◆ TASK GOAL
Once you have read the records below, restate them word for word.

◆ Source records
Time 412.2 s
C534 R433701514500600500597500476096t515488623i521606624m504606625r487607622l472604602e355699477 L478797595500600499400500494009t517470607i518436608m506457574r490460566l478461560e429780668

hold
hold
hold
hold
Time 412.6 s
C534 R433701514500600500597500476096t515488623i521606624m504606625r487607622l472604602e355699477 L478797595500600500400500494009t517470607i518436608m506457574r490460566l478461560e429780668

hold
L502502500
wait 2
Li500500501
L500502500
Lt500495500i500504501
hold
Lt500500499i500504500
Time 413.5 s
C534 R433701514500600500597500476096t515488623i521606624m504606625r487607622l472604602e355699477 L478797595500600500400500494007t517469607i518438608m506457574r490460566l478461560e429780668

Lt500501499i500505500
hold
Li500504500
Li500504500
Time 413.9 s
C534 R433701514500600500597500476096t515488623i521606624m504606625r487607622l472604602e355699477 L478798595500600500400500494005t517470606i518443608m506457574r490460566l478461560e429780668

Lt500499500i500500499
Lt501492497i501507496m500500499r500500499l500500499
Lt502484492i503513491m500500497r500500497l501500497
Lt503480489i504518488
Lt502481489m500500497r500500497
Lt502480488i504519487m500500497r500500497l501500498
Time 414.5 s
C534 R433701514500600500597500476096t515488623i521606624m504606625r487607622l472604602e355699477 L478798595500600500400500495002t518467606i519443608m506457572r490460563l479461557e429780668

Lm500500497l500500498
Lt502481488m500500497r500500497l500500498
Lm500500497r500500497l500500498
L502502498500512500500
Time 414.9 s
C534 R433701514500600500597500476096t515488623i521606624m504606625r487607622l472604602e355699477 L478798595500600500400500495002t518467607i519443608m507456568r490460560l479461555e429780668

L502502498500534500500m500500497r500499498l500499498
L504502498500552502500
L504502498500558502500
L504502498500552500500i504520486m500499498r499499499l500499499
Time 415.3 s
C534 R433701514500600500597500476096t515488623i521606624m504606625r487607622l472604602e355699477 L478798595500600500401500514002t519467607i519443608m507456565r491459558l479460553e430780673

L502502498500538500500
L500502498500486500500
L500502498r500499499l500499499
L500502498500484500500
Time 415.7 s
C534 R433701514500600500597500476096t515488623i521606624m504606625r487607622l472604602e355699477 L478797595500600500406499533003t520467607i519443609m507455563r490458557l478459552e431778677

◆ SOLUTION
Time 412.2 s
C534 R433701514500600500597500476096t515488623i521606624m504606625r487607622l472604602e355699477 L478797595500600499400500494009t517470607i518436608m506457574r490460566l478461560e429780668

hold
hold
hold
hold
Time 412.6 s
C534 R433701514500600500597500476096t515488623i521606624m504606625r487607622l472604602e355699477 L478797595500600500400500494009t517470607i518436608m506457574r490460566l478461560e429780668

hold
L502502500
wait 2
Li500500501
L500502500
Lt500495500i500504501
hold
Lt500500499i500504500
Time 413.5 s
C534 R433701514500600500597500476096t515488623i521606624m504606625r487607622l472604602e355699477 L478797595500600500400500494007t517469607i518438608m506457574r490460566l478461560e429780668

Lt500501499i500505500
hold
Li500504500
Li500504500
Time 413.9 s
C534 R433701514500600500597500476096t515488623i521606624m504606625r487607622l472604602e355699477 L478798595500600500400500494005t517470606i518443608m506457574r490460566l478461560e429780668

Lt500499500i500500499
Lt501492497i501507496m500500499r500500499l500500499
Lt502484492i503513491m500500497r500500497l501500497
Lt503480489i504518488
Lt502481489m500500497r500500497
Lt502480488i504519487m500500497r500500497l501500498
Time 414.5 s
C534 R433701514500600500597500476096t515488623i521606624m504606625r487607622l472604602e355699477 L478798595500600500400500495002t518467606i519443608m506457572r490460563l479461557e429780668

Lm500500497l500500498
Lt502481488m500500497r500500497l500500498
Lm500500497r500500497l500500498
L502502498500512500500
Time 414.9 s
C534 R433701514500600500597500476096t515488623i521606624m504606625r487607622l472604602e355699477 L478798595500600500400500495002t518467607i519443608m507456568r490460560l479461555e429780668

L502502498500534500500m500500497r500499498l500499498
L504502498500552502500
L504502498500558502500
L504502498500552500500i504520486m500499498r499499499l500499499
Time 415.3 s
C534 R433701514500600500597500476096t515488623i521606624m504606625r487607622l472604602e355699477 L478798595500600500401500514002t519467607i519443608m507456565r491459558l479460553e430780673

L502502498500538500500
L500502498500486500500
L500502498r500499499l500499499
L500502498500484500500
Time 415.7 s
C534 R433701514500600500597500476096t515488623i521606624m504606625r487607622l472604602e355699477 L478797595500600500406499533003t520467607i519443609m507455563r490458557l478459552e431778677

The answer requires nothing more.